But then what do such things matter when it comes to state expediency? The marriage was a matter of strategic alliance, and the honeymoon at Ludlow was all about Arthur being seen to stake just claim over Wales.  He was  there on royal business to preside over the Council of Wales and the Marches.

The couple were in Ludlow over the winter months, and one wonders how a girl from the sunny warmth of Spain felt to be despatched  to such a union and to such a place. One hopes they found some joy there, although it would have been all too brief. They both fell ill with the highly contagious ‘sweating sickness’ which was sweeping England at this time.  By April 1502 Arthur was dead, and Catherine swiftly rendered a diplomatically inconvenient widow – a pawn in the foreign alliance game.

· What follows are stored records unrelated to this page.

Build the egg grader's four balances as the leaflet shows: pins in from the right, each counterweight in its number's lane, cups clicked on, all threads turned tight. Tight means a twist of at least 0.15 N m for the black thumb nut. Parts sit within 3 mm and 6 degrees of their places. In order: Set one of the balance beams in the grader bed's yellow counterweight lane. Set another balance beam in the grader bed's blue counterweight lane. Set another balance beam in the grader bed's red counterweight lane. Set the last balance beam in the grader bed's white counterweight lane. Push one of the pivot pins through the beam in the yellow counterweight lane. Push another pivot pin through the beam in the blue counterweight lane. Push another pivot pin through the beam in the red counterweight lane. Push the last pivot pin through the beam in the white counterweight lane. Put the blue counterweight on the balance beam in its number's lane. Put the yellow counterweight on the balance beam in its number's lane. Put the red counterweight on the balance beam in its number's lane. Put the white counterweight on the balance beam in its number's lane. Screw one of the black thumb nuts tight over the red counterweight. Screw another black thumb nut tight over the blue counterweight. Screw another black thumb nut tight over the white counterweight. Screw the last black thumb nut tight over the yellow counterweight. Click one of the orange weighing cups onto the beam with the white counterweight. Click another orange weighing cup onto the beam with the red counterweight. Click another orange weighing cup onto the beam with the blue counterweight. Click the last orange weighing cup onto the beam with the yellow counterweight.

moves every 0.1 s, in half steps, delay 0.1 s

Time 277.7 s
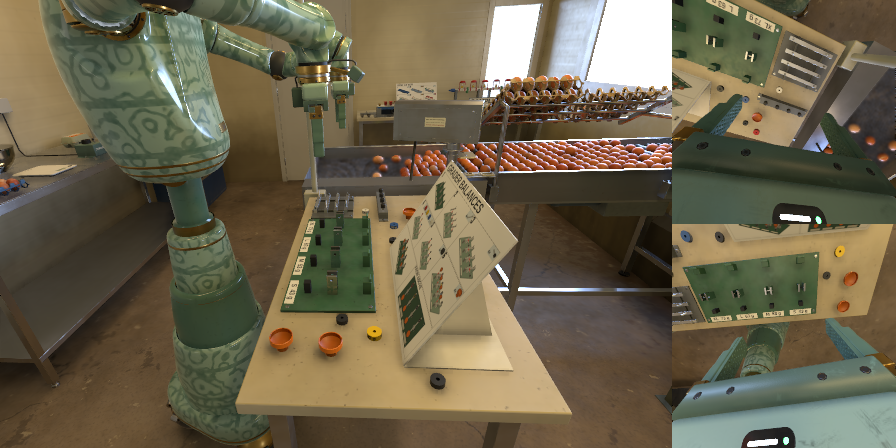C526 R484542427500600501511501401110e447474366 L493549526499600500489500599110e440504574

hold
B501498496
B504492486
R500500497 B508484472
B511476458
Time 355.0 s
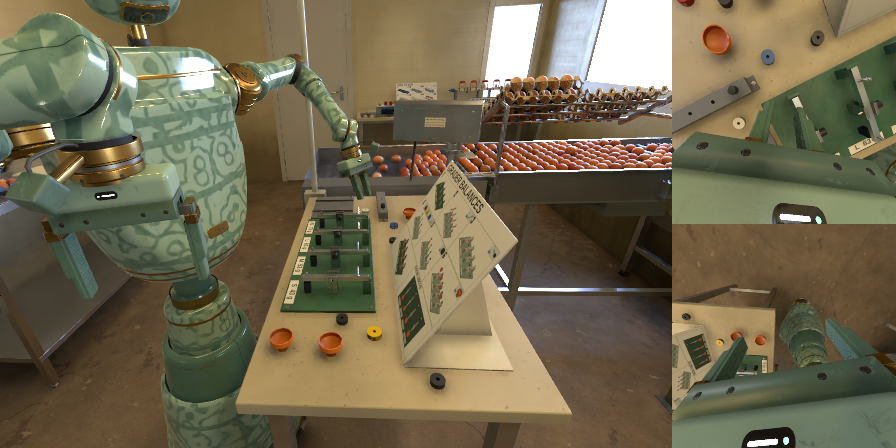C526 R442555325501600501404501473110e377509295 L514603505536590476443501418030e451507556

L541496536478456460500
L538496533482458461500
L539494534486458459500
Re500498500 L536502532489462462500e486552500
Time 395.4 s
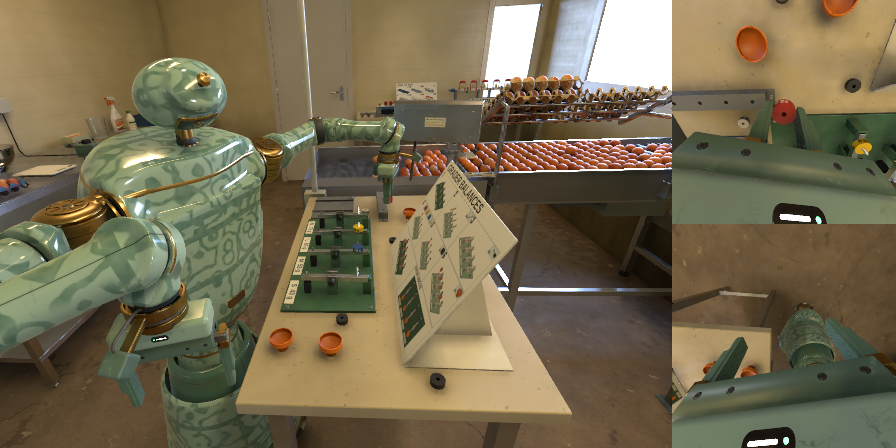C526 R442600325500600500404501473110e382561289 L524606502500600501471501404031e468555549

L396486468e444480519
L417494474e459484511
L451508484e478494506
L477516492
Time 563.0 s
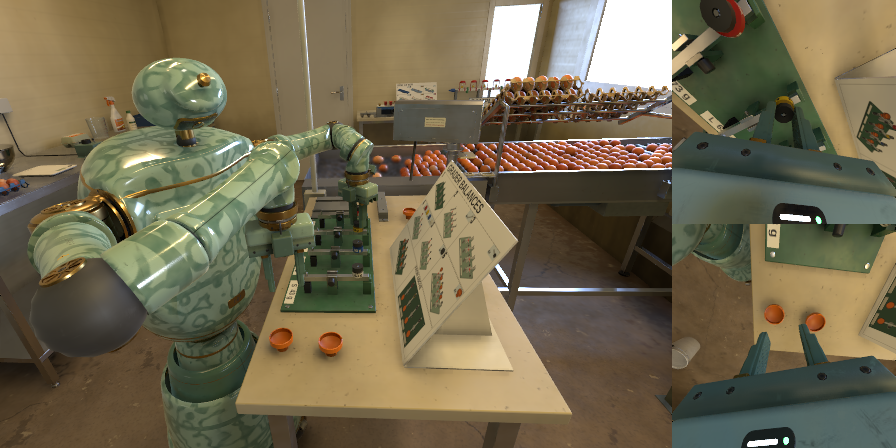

Apart from anything else, there were serious financial implications for Henry VII. Ferdinand had only paid half of Catherine’s 200,000 ducat dowry. Now Henry was faced with returning it, and/or suing for the unpaid portion. So it was that Catherine became betrothed to Henry’s second son, Henry, Duke of York, whom she finally married in 1509, thus becoming the first wife of Henry VIII. For 24 years all went well, and then Ann Boleyn came along and it was all damn lies, character assassination, cruel confinement  and social ostracism for Catherine. A sad end indeed for a Spanish princess, our long-time English queen, and Europe’s first woman ambassador.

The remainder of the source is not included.